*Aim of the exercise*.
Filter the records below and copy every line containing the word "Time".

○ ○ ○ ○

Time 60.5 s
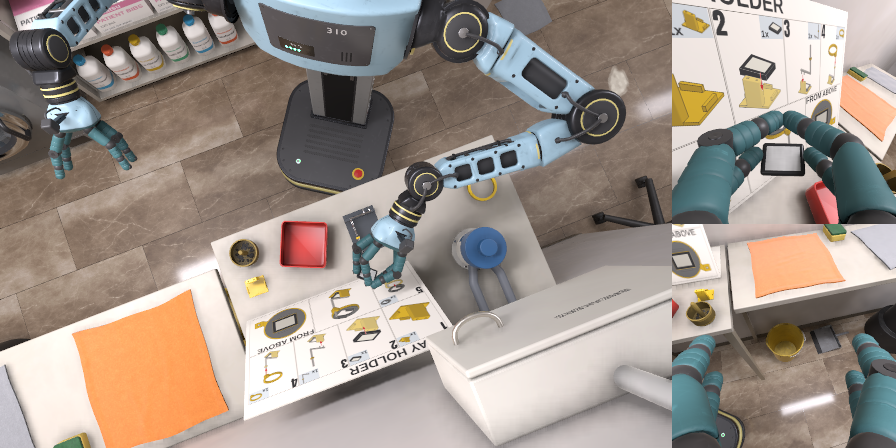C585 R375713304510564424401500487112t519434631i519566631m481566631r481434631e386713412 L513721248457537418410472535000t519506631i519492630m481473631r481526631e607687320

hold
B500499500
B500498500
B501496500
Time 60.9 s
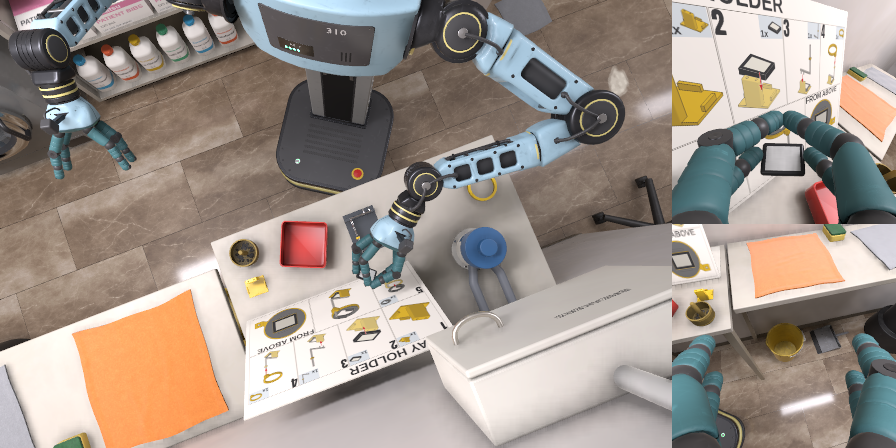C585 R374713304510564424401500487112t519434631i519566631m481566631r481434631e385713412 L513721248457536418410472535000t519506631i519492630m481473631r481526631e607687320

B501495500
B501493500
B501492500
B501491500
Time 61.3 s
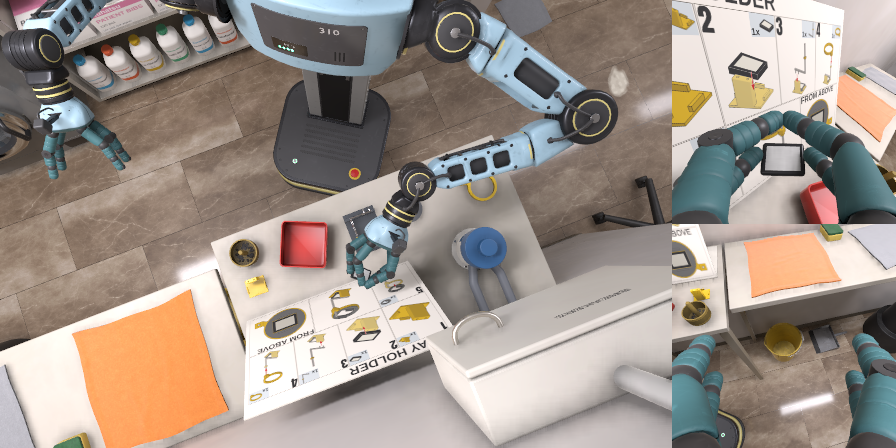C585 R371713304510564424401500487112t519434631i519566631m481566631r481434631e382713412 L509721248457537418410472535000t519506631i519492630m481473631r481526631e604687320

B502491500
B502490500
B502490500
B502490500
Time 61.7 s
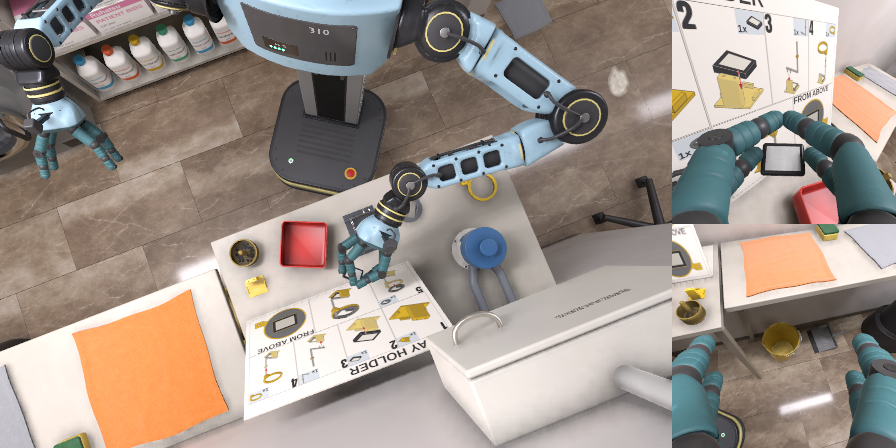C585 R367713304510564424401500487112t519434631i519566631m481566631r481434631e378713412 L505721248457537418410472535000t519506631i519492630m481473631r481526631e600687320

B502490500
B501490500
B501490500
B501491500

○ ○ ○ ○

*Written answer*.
Time 60.5 s
Time 60.9 s
Time 61.3 s
Time 61.7 s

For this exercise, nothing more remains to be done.